CNN Indonesia | Rabu, 05/06/2019 16:23 WIB
Gubernur Daerah Istimewa Yogyakarta Sri Sultan Hamengku Buwono X berharap Prabowo dan Jokowi bertemu dalam momentum lebaran 2019. Sri Sultan HB X berharap Jokowi dan Prabowo bertemu. (ANTARA FOTO/Hafidz Mubarak A)
Jakarta, CNN Indonesia -- Gubernur Daerah Istimewa Yogyakarta Sri Sultan Hamengku Buwono X berharap segera terwujud rekonsiliasi antara calon presiden di pilpres 2019 yakni Joko Widodo dan Prabowo Subianto dalam momentum Lebaran 2019.

"Ya semoga lah (terwujud rekonsiliasi antara Jokowi dan Prabowo)," kata Sultan saat ditanya tanggapan mengenai kemungkinan rekonsiliasi kedua capres seusai Shalat Id di Alun-alun Utara Yogyakarta seperti mengutip Antara, Rabu (5/6).

Meski demikian, Raja Keraton Ngayogyakarta Hadiningrat ini mengaku belum mengetahui kapan Jokowi dan Prabowo  akan bertemu setelah KPU pada Mei lalu menetapkan hasil Pemilu 2019.
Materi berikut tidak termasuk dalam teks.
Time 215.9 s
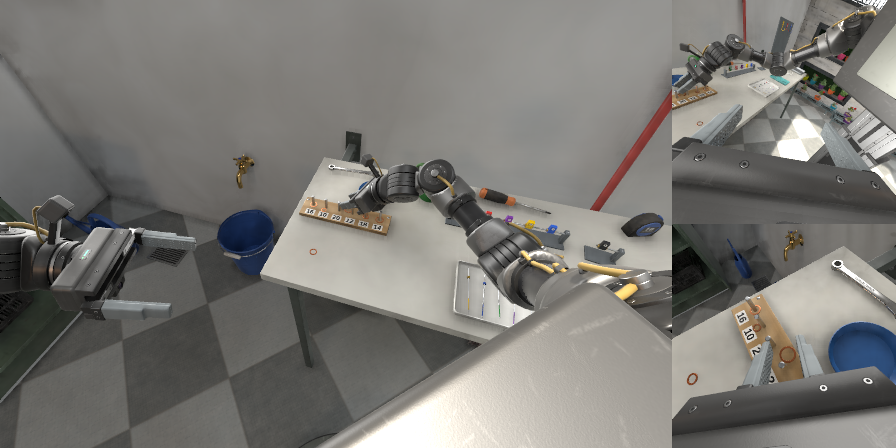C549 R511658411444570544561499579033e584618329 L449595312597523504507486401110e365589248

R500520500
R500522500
"Hurung ngerti aku (belum tahu saya)," kata dia.


Terlepas dari persoalan itu, Sultan HB X mengucapkan Idul Fitri bagi umat Muslim serta berharap bulan Puasa yang telah dilalui semakin menambah ketakwaan.

"Selamat bagi warga masyarakat Muslim yang telah bisa menyelesaikan puasanya dengan baik. Semoga makin bertakwa dan yang kedua saya mengucapkan Hari Raya Idul Fitri mohon maaf lahir batin," kata Sultan.

Istilah rekonsiliasi sebelumnya dikritik oleh tim Badan Pemenangan Nasional (BPN) Prabowo Subianto-Sandiaga Uno karena menilai pemenang pilpres 2019 belum sah akibat adanya kecurangan. Hasil pilpres 2019 sendiri telah resmi digugat ke Mahkamah Konstitusi (MK) oleh pasangan calon nomor urut 02 itu.


Calon wakil presiden nomor urut 01 Ma'ruf Amin mengaku bahwa kemenangan Jokowi tergantung karena  harus menunggu keputusan MK atas sengketa dan gugatan yang dilayangkan oleh pihak lawan atas hasil hitung suara KPU. 

"Tapi memang masih digantung, jadi ada istilahnya kawin gantung, biasanya ada kawin digantung karena belum boleh kumpul, sekarang menang digantung karena masih menunggu keputusan MK. Mudah-mudahan tidak ada halangan," kata Ma'ruf di kediaman Ketua DPD RI Oesman Sapta, Senin (3/6) lalu.